4.3 Append-only NDJSON logging

# append_log.py
from __future__ import annotations

import json
from datetime import datetime, timezone, timedelta
from pathlib import Path
from typing import Any, Dict

JST = timezone(timedelta(hours=9))

def now_iso() -> str:
    return datetime.now(JST).isoformat()

def append_ndjson(path: Path, event: Dict[str, Any]) -> None:
    line = json.dumps(event, ensure_ascii=False, sort_keys=True, separators=(",", ":"))
    path.parent.mkdir(parents=True, exist_ok=True)
    with path.open("a", encoding="utf-8") as f:
        f.write(line + "\n")

4.4 Stage driver (minimal)

# rollout_driver.py
from __future__ import annotations

import json
from pathlib import Path
from typing import Any, Dict

from digest import input_digest
from gate_eval import evaluate
from append_log import append_ndjson, now_iso

def load_json(path: Path) -> Dict[str, Any]:
    with path.open("r", encoding="utf-8") as f:
        return json.load(f)

def main() -> int:
    policy = load_json(Path("policy.json"))
    log_path = Path("logs/decision.ndjson")
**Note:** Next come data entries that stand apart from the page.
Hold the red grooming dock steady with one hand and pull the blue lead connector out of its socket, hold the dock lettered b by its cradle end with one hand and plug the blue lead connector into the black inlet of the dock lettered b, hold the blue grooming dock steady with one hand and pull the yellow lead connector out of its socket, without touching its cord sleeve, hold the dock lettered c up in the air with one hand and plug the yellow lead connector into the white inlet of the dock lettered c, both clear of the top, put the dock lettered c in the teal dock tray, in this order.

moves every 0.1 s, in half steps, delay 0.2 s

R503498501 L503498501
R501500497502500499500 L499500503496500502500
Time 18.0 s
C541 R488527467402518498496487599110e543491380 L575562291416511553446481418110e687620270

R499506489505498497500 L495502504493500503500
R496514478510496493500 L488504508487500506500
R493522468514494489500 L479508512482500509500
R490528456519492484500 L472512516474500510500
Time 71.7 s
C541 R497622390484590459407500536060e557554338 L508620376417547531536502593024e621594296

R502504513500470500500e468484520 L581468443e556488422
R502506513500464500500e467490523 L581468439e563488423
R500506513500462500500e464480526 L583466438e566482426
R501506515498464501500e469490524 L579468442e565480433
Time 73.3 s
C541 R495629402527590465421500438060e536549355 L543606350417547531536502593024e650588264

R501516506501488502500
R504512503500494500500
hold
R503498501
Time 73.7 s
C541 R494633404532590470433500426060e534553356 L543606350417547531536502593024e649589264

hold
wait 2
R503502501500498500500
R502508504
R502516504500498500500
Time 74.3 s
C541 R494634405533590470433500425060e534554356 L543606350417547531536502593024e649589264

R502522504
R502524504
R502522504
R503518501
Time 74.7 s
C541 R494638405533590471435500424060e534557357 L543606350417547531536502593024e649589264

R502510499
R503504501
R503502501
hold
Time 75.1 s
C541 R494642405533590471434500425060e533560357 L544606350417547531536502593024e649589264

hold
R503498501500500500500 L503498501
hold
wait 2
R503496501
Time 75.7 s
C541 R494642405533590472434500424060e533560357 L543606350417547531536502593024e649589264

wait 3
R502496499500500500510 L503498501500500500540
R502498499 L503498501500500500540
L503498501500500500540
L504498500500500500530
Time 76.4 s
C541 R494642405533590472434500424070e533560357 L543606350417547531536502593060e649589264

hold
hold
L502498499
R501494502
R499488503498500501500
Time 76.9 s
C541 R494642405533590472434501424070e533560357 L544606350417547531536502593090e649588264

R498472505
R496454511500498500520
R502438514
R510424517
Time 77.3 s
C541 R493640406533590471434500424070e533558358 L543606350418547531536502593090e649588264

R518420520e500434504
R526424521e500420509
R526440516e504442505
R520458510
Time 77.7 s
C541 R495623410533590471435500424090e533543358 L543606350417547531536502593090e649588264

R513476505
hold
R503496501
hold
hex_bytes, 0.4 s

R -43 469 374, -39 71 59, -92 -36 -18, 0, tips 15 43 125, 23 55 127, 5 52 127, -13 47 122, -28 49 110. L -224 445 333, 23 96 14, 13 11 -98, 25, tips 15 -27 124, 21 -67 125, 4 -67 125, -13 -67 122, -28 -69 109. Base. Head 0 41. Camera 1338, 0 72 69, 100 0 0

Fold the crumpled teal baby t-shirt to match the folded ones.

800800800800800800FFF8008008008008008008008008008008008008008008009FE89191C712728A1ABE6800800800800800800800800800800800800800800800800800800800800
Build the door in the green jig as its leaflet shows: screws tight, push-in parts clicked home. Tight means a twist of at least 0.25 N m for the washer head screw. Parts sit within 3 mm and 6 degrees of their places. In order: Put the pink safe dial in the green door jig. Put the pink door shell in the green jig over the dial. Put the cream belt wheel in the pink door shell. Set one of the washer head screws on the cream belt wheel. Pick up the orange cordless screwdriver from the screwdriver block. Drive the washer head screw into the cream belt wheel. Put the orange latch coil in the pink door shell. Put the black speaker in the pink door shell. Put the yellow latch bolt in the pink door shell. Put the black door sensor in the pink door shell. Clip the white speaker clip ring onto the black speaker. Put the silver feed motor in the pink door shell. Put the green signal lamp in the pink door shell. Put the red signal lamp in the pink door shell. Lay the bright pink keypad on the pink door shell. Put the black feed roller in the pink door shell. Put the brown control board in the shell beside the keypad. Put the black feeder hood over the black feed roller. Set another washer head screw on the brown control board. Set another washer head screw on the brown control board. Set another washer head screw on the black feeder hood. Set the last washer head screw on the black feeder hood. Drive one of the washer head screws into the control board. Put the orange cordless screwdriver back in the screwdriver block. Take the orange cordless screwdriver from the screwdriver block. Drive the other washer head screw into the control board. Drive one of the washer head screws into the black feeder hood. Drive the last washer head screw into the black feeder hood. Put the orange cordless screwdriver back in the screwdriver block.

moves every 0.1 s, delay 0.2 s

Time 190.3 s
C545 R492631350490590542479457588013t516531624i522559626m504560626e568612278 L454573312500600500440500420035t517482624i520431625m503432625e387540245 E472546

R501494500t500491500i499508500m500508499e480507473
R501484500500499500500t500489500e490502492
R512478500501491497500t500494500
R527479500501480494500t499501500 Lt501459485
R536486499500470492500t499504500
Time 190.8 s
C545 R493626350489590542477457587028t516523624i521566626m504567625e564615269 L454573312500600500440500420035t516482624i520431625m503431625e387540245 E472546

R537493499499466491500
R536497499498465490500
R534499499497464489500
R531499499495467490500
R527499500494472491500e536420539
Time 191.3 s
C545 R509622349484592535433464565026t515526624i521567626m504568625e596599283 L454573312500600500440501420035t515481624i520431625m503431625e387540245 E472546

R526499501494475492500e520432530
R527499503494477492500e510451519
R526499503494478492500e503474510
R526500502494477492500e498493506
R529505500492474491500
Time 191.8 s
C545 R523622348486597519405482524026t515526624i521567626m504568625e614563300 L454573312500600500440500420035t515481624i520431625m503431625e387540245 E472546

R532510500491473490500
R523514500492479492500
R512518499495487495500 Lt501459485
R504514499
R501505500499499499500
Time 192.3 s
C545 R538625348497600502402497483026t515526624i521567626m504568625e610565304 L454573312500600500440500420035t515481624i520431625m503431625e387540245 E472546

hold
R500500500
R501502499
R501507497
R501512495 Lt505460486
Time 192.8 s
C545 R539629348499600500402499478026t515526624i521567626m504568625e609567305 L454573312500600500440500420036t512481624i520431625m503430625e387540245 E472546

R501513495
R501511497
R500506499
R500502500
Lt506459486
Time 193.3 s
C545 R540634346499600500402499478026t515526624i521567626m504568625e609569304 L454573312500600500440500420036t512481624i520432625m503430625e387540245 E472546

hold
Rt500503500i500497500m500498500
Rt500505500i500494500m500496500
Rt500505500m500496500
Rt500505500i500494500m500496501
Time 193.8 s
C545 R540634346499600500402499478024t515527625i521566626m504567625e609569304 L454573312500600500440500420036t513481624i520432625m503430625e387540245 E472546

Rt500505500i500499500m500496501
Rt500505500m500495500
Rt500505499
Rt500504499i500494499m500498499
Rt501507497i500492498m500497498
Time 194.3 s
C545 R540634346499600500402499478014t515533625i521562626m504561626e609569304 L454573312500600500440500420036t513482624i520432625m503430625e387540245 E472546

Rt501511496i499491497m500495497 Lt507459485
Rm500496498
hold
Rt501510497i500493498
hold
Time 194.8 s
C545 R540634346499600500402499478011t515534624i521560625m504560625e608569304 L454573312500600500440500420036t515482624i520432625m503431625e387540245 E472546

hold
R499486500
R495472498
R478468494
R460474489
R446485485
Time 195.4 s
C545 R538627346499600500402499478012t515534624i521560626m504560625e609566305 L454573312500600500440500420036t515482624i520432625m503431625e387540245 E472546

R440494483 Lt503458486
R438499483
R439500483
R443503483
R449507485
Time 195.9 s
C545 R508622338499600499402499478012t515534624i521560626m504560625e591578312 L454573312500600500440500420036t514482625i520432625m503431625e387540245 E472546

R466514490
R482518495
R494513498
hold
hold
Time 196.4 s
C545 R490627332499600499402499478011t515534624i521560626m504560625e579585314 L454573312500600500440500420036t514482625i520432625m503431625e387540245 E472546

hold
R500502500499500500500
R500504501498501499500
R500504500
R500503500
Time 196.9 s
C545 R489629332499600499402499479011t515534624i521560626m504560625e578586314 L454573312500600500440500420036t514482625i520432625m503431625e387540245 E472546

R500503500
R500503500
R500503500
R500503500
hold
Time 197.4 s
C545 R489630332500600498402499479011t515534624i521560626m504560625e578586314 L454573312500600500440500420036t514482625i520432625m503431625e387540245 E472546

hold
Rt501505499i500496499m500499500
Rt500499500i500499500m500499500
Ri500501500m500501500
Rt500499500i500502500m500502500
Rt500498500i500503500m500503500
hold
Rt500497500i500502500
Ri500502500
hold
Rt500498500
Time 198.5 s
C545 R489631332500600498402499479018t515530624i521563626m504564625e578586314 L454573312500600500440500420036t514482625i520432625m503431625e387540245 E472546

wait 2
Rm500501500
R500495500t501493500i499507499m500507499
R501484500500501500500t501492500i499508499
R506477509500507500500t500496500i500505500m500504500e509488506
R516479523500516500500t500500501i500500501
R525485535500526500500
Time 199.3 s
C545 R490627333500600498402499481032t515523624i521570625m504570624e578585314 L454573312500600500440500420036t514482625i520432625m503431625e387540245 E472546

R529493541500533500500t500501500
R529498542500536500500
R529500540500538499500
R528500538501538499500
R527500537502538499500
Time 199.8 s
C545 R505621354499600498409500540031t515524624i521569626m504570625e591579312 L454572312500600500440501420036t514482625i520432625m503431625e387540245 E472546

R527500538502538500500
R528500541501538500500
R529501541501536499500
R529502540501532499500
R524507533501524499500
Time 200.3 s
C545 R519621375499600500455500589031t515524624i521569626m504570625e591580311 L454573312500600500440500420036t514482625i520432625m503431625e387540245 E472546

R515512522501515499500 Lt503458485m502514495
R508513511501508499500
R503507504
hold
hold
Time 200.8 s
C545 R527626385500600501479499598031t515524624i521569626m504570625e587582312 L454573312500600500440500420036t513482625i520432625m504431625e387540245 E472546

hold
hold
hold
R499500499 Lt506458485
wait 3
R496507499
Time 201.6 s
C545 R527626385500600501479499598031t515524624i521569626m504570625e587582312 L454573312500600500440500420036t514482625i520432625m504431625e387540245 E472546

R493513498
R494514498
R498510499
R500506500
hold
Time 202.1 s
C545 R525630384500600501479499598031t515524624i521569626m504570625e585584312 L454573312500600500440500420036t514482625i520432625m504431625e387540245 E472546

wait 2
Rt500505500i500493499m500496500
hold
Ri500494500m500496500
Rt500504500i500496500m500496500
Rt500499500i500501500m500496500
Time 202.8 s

    experiment_id = "exp-42"
    variant_id = "B"

    stages = ["DRY_RUN", "SHADOW", "CANARY_10", "CANARY_25", "CANARY_50", "ROLLOUT_100"]

    prev_stage = None
    for stage in stages:
        # In production: fetch metrics snapshot from Prometheus/Cloud Monitoring/warehouse.
        metrics = load_json(Path(f"snapshots/{stage}.json"))

        inp = {
            "experiment_id": experiment_id,
            "variant_id": variant_id,
            "stage": stage,
            "policy_id": policy["policy_id"],
            "policy_version": policy["policy_version"],
            "metrics_snapshot": metrics,
        }
        d = evaluate(policy, metrics)

        run_id = f"{experiment_id}:{variant_id}:{policy['policy_version']}"
        event_id = f"{run_id}:{stage}"

        event = {
            "ts": now_iso(),
            "run_id": run_id,
            "event_id": event_id,
            "experiment_id": experiment_id,
            "variant_id": variant_id,
            "policy_id": policy["policy_id"],
            "policy_version": policy["policy_version"],
            "stage": stage,
            "state_transition": {"from": prev_stage, "to": stage},
            "input_digest": input_digest(inp),
            "metrics_snapshot": metrics,
            "decision": {"verdict": d.verdict, "reason_codes": list(d.reason_codes), "missing": list(d.missing)},
            "evidence_refs": {"dashboard_id": "dash-foo", "alert_policy_id": "alert-slo-foo", "change_id": "CHG-123"},
        }
        append_ndjson(log_path, event)

        if d.verdict == "REJECT":
            print(f"[STOP] stage={stage} reasons={d.reason_codes}")
            return 1

        if d.verdict == "DEGRADE":
            print(f"[HOLD] stage={stage} missing={d.missing}")
            return 2

        prev_stage = stage
        print(f"[OK] stage={stage}")

    return 0

if __name__ == "__main__":
    raise SystemExit(main())

4.5 Replay (“what happened?” becomes queryable)

# replay.py
from __future__ import annotations

import json
from pathlib import Path
from typing import Any, Dict, Iterable, List

def read_ndjson(path: Path) -> Iterable[Dict[str, Any]]:
    with path.open("r", encoding="utf-8") as f:
        for line in f:
            line = line.strip()
            if line:
                yield json.loads(line)

def main() -> int:
    path = Path("logs/decision.ndjson")
    events = list(read_ndjson(path))

    rejects = [e for e in events if e.get("decision", {}).get("verdict") == "REJECT"]
    for e in rejects:
        print(json.dumps({
            "ts": e.get("ts"),
            "run_id": e.get("run_id"),
            "event_id": e.get("event_id"),
            "stage": e.get("stage"),
            "reason_codes": e.get("decision", {}).get("reason_codes", []),
            "policy_version": e.get("policy_version"),
        }, ensure_ascii=False))
    return 0

if __name__ == "__main__":
    raise SystemExit(main())

Now postmortems are replayable.

4.6 The missing link from PoC to production (the real constraints)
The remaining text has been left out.